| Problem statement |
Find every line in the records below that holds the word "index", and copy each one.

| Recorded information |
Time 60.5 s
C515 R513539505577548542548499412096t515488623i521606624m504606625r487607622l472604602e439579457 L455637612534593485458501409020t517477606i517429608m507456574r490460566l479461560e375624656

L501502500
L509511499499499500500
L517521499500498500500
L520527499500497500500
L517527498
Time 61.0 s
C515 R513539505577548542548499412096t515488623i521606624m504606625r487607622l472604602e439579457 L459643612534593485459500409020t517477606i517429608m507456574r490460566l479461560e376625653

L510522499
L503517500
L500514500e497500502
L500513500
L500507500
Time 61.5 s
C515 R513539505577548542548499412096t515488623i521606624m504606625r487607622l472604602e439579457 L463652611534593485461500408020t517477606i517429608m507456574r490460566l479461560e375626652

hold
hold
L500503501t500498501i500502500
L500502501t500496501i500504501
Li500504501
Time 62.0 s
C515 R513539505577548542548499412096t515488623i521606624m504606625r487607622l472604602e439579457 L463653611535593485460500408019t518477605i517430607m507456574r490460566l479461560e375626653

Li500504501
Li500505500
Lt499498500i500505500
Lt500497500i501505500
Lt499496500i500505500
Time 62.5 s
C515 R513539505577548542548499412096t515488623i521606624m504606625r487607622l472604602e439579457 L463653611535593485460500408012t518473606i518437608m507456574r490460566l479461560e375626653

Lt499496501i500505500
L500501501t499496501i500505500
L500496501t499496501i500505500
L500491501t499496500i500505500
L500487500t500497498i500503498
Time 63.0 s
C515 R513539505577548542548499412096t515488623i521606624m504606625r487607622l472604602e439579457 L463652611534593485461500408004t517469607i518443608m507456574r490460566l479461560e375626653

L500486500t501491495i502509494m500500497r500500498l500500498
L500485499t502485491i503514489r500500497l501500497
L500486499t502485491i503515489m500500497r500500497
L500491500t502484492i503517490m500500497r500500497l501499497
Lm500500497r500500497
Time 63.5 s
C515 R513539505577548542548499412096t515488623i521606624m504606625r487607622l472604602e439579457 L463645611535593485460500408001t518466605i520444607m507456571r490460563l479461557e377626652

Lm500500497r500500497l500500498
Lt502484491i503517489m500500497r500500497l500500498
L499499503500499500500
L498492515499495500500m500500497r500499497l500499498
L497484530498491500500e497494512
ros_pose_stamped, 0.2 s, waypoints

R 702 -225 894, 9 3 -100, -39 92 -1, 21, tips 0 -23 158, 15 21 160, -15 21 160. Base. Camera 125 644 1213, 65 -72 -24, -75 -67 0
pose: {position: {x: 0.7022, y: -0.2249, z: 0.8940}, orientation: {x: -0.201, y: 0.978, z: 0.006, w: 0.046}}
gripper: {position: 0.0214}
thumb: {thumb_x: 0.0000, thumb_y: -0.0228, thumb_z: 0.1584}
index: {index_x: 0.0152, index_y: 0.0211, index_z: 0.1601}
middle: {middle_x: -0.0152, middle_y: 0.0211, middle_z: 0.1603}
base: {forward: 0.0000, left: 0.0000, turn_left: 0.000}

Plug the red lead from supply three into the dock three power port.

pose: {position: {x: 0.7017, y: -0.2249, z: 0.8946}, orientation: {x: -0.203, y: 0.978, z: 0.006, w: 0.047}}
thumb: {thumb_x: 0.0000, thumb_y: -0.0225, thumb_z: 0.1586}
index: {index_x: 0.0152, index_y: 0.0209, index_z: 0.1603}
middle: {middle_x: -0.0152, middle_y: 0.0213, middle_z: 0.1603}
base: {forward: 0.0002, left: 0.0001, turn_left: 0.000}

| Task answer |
index: {index_x: 0.0152, index_y: 0.0211, index_z: 0.1601}
index: {index_x: 0.0152, index_y: 0.0209, index_z: 0.1603}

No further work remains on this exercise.